- Interactive map of Kislino
- Kislino Location of Kislino Kislino Kislino (Kursk Oblast)
- Coordinates: 51°38′04″N 36°09′01″E﻿ / ﻿51.63444°N 36.15028°E
- Country: Russia
- Federal subject: Kursk Oblast
- Administrative district: Kursky District
- SelsovietSelsoviet: Ryshkovsky

Population (2010 Census)
- • Total: 504
- • Estimate (2010): 504 (0%)

Municipal status
- • Municipal district: Kursky Municipal District
- • Rural settlement: Ryshkovsky Selsoviet Rural Settlement
- Time zone: UTC+3 (MSK )
- Postal code: 305524
- Dialing code: +7 4712
- OKTMO ID: 38620476116
- Website: rishkovo.rkursk.ru

= Kislino, Kursk Oblast =

Rural locality in Kursk Oblast, Russia

Kislino (Кислино) is a rural locality (a khutor) in Ryshkovsky Selsoviet Rural Settlement, Kursky District, Kursk Oblast, Russia.
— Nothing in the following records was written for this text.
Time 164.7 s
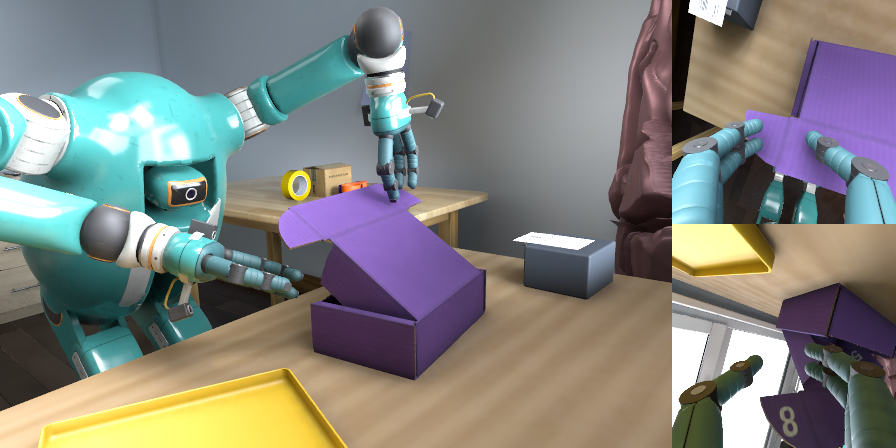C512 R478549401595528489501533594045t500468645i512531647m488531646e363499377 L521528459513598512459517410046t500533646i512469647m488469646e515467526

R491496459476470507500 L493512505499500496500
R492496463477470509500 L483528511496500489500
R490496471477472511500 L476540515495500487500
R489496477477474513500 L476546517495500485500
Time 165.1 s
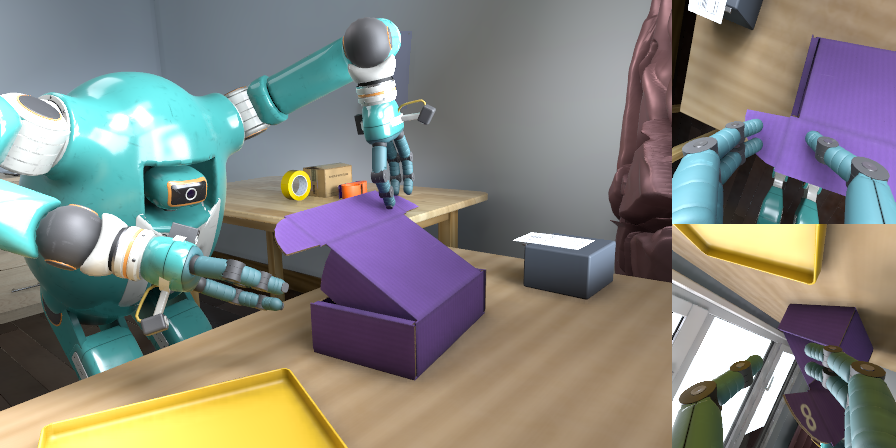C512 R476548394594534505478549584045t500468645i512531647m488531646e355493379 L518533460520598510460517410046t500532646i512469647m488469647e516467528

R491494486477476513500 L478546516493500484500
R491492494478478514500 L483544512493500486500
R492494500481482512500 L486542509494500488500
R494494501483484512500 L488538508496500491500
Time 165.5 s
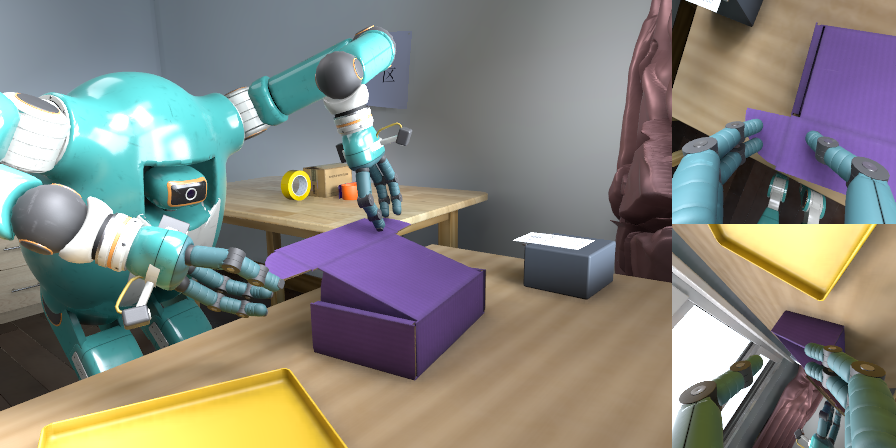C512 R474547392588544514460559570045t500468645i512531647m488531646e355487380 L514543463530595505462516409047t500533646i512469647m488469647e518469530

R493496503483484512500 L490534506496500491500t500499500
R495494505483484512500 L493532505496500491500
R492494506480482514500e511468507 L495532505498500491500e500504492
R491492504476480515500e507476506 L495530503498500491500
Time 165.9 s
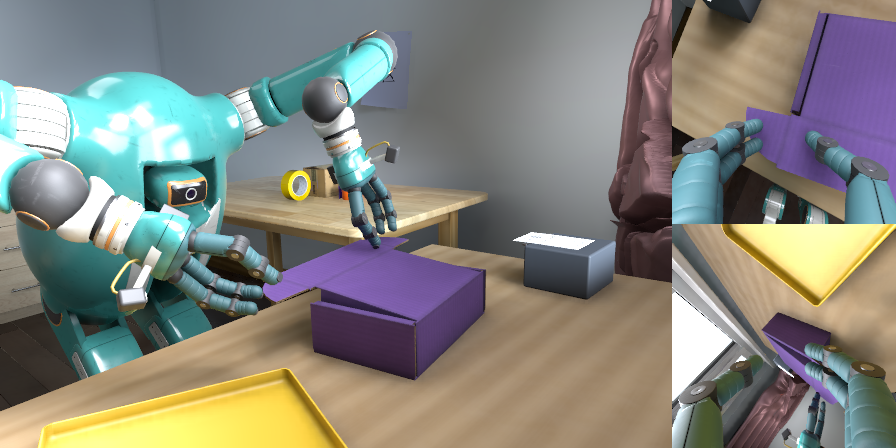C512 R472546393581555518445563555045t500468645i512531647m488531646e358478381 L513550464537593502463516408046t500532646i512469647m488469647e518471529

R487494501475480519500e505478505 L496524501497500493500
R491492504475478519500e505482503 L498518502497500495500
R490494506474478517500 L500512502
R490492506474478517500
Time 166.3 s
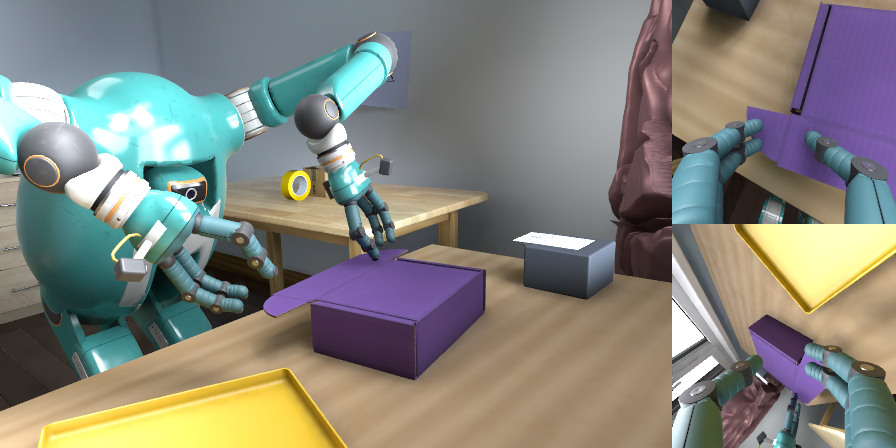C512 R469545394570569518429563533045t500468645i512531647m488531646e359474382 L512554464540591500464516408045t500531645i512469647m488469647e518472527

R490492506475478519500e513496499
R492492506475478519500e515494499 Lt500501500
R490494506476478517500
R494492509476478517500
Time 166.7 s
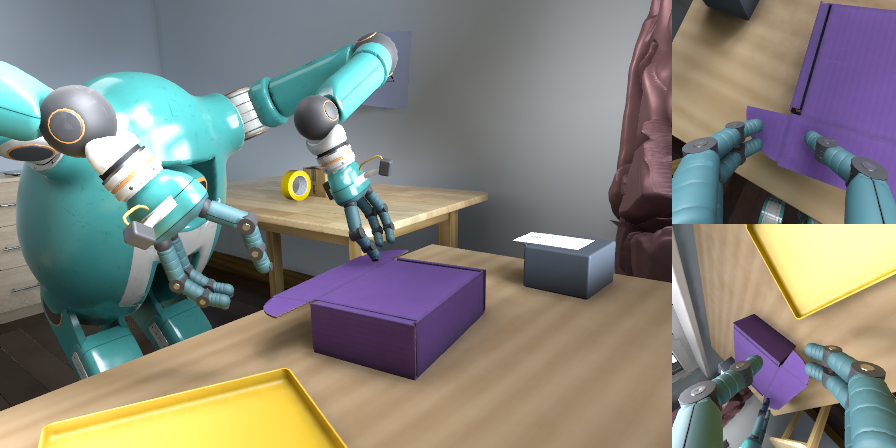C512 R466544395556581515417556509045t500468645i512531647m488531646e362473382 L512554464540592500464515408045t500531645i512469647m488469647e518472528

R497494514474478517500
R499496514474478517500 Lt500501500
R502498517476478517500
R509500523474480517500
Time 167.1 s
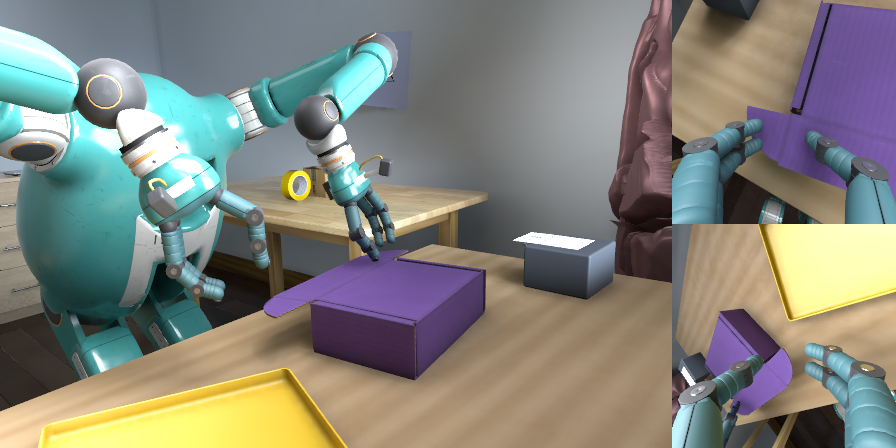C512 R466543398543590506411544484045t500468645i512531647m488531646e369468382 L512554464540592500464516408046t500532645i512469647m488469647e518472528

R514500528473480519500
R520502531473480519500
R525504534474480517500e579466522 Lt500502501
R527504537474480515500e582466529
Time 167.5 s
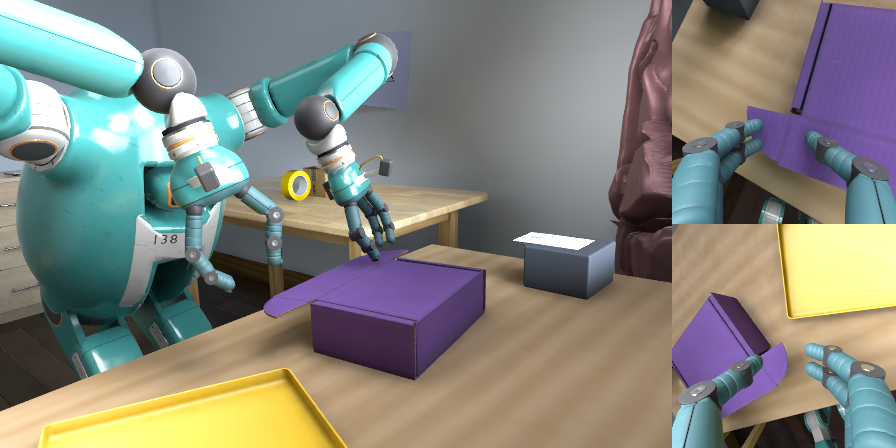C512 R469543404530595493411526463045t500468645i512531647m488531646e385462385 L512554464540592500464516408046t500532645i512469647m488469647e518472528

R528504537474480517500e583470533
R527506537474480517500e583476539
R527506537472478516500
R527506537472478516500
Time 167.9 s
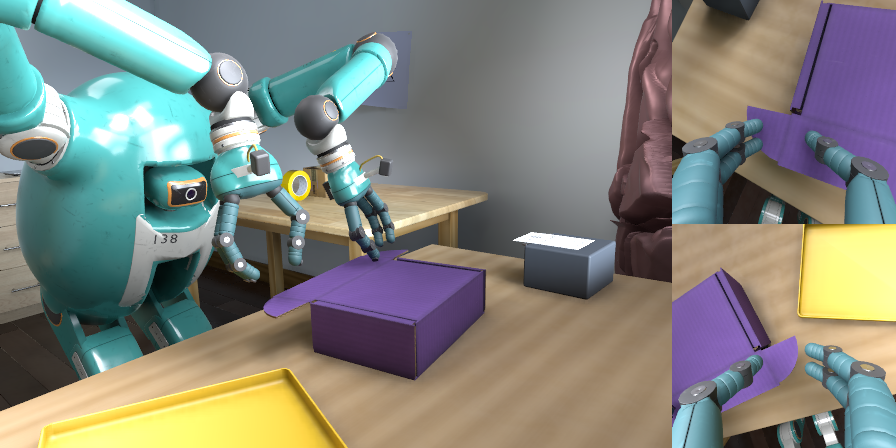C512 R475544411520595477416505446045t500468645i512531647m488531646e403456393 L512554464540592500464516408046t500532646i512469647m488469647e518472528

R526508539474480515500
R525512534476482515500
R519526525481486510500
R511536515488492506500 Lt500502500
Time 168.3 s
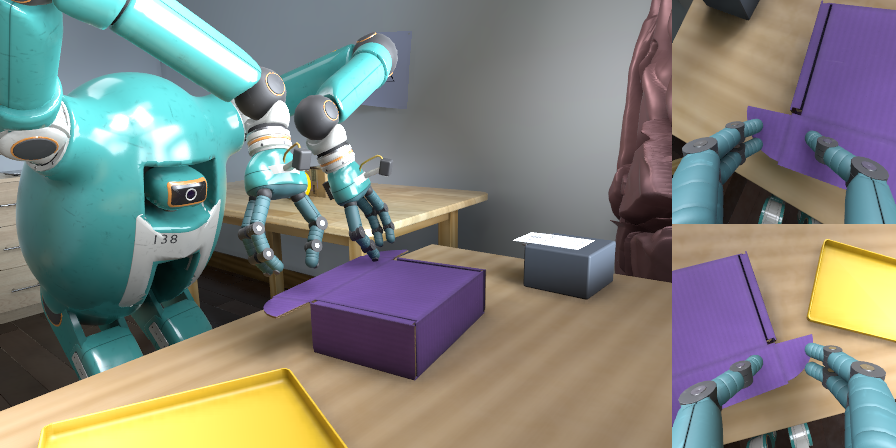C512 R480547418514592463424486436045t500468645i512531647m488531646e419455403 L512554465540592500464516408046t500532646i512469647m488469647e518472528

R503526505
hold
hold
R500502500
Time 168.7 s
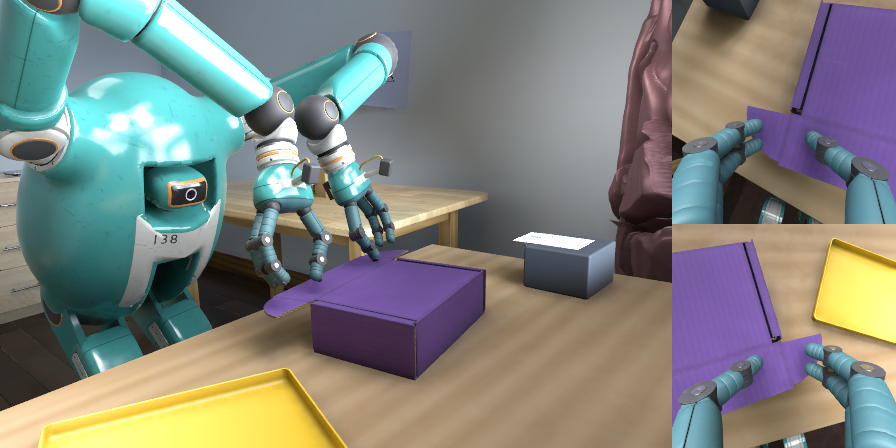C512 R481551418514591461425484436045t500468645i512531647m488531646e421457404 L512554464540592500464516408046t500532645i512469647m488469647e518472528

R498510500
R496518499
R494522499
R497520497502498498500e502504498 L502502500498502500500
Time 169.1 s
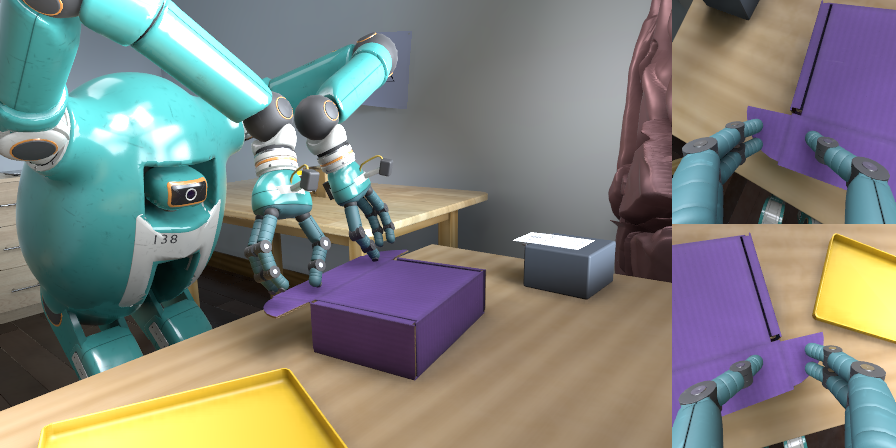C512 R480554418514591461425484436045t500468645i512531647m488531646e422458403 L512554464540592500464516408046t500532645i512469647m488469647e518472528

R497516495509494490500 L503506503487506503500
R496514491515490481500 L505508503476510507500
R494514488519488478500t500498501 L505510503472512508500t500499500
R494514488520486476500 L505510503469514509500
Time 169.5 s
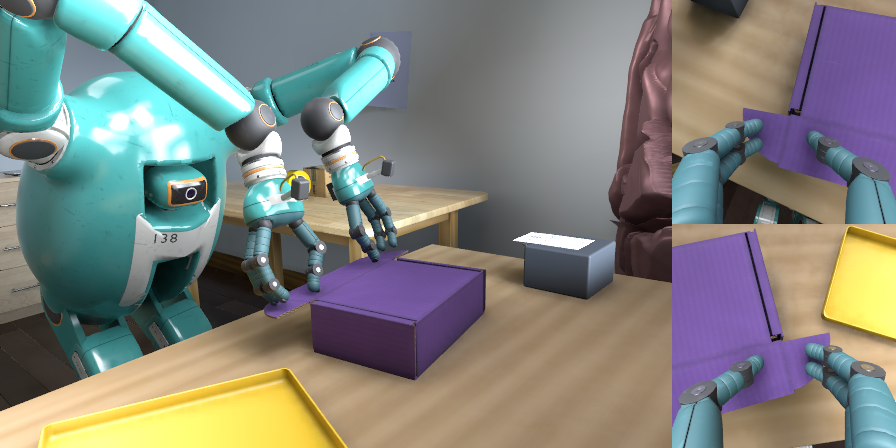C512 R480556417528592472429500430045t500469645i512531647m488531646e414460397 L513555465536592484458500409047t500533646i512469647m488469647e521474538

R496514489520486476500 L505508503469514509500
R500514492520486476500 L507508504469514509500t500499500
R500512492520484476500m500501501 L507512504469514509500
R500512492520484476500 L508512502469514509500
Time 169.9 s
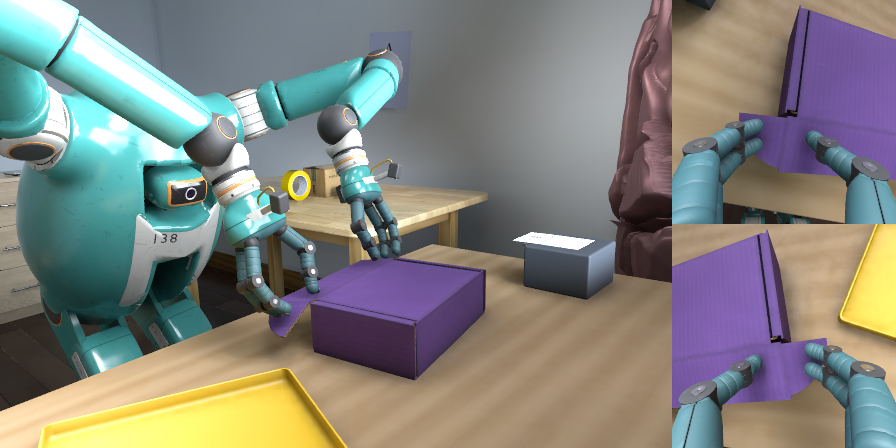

Population:

== Geography ==
The khutor is located in the Seym River basin (a left tributary of the Desna), 83 km from the Russia–Ukraine border, at the southern border of Kursk, 3 km from the selsoviet center – Ryshkovo.

- Streets
There are the following streets in the locality: pereulok 1-y Lermontova, pereulok 2-oy Lermontova, 8 marta, Akhmatovoy, Arkticheskaya, Avangardnaya, Begovaya, Beryozovaya, Bezymyannaya, Blagopoluchnaya, Bumazhnaya, Chekhova, Donskaya, Feta, Fruktovaya, Gagarina, Gogolya, Goncharnaya, Gorokhovaya, Granitnaya, Izumrudnaya, Kazanskaya, Kalinina, Kirpichnaya, Kolkhoznaya, Kompleksnaya, Kosmonavtov, Lenina, Lermontova, Lesnaya, Lva Tolstogo, Lyubimaya, Masterovaya, Mayakovskogo, Mirnaya, Narodnaya, Nekrasova, Novaya, Olkhovaya, pereulok Ostrovskogo, Pesochnaya, Pobedy, Polevaya, Progonnaya, Prostornaya, Pushkina, Sadovaya, Slavyanskaya, Sovetskaya, Schastlivaya, Svetlaya, Svobodnaya, Tikhaya, Tsvetayevoy, Tsentralnaya, Tulskaya, Udachnaya, Uspeshnaya, Varshavskaya, Vatutina, Vesyolaya, Vishnyovaya, Vostochnaya, Voznesenskaya, Yeliseyeva, Yesenina, Yuzhnaya, Zapovednaya, Zelyonaya and Zhukovskogo (1535 houses).

- Climate
Kislino has a warm-summer humid continental climate (Dfb in the Köppen climate classification).

== Transport ==
Kislino is located 2 km from the road of intermunicipal significance (Kursk – Petrin), on the road (38H-416 – Kislino – Kukuyevka), 2 km from the nearest railway station Ryshkovo (railway line Lgov I — Kursk).

The rural locality is situated 15 km from Kursk Vostochny Airport, 112 km from Belgorod International Airport and 214 km from Voronezh Peter the Great Airport.